Back in the day, it was the responsibility of the media to hold politicians accountable for their actions. This required investigative journalism, which was very expensive, but it was an investment that paid off. Major scoops, like Woodward and Bernstein's work on Watergate, was what differentiated newspapers and drew readers from the competition.
But two things changed that.
First, political operatives discovered that if they couldn't counter the message of a story, they could still attack the messenger. Accusations of bias became an effective technique for derailing any story.
Second, the advent of the internet fragmented the media market. Investigative journalism lost its status as the primary draw to news outlets, while remaining just as expensive.
Now that it had become both dangerous and unprofitable, mainstream news sources abandoned investigative journalism in favor of parrot journalism. In the new paradigm, the news would simply repeat what other people said. Instead of investigating a quote, the media would simply "balance" it with a quote from someone else who disagreed. Since the media never made a judgment for themselves, they were off the hook for accusations of bias, and they could save the money they would have spent on investigating.

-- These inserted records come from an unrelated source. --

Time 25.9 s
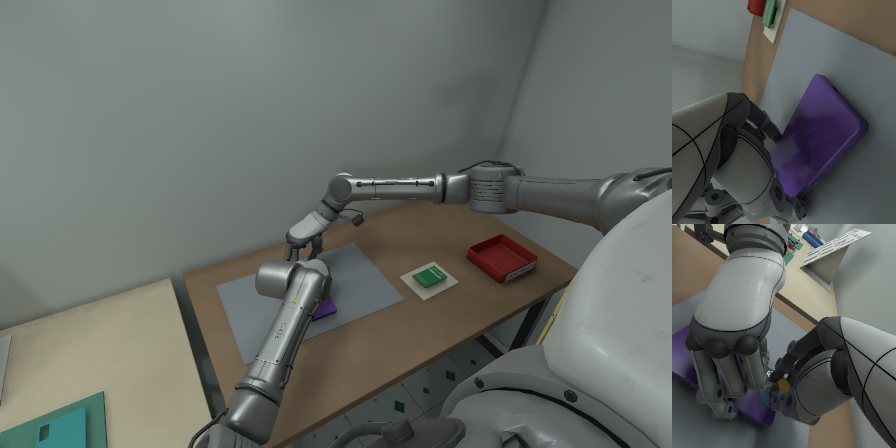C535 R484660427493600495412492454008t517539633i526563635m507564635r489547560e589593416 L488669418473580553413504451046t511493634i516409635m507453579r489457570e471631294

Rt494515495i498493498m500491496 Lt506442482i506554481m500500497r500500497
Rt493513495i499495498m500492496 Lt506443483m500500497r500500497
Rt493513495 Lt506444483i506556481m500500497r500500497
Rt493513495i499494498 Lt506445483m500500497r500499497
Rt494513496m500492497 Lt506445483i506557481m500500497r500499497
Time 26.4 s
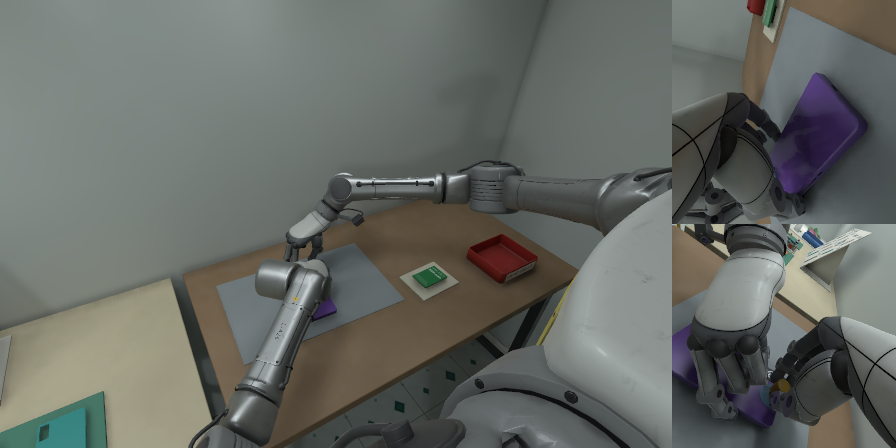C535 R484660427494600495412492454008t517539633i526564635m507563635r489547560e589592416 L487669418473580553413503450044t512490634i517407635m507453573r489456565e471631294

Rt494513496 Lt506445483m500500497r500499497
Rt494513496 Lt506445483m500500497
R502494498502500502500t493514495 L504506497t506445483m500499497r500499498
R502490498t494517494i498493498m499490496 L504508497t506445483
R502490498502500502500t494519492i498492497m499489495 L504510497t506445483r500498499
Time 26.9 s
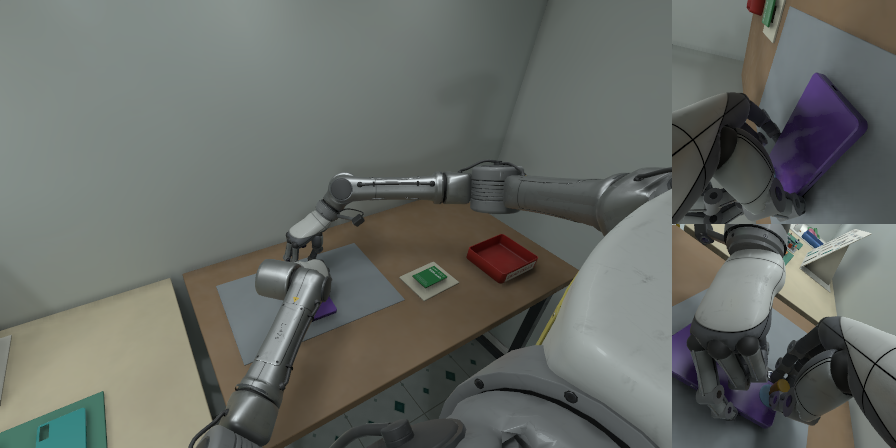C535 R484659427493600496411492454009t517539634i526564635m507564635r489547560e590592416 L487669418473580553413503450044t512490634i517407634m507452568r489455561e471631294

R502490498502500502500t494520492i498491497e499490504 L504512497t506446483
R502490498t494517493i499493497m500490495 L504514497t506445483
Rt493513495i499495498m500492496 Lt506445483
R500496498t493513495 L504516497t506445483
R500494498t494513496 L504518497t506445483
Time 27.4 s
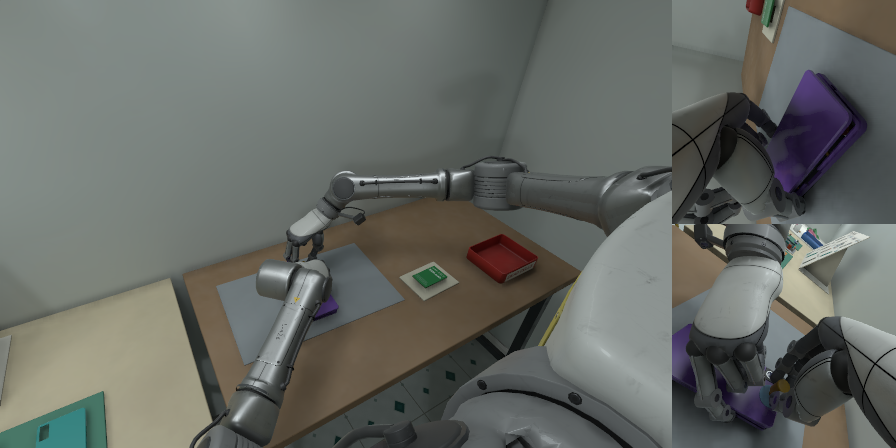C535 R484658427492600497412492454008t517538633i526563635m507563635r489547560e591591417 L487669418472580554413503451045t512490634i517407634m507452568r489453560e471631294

Unfortunately, this new paradigm required the media to base its reporting on a fundamentally false premise: that being unbiased and remaining neutral are equivalent.
The premise holds true for matters of opinion. When two politicians disagree on values or political philosophy, it is appropriate for the media to demonstrate lack of bias by remaining neutral.
However, in matters of fact, neutrality becomes a form of bias. When two politicians disagree on a fact, there are only two possible explanations: either one is right and one is wrong, or both are wrong. Whatever the explanation, to remain neutral the media must portray both politicians as being equivalent. But if one of them is right and the other is wrong, the media can only accomplish this by pulling down whoever is right and lifting up whoever is wrong. In effect, the media is showing bias towards whoever is wrong.
The unintended consequences of playing it safe is the we have created a media that is not biased towards the left or the right, but is instead biased towards falsehood. In the process, they have made lying a viable political tool.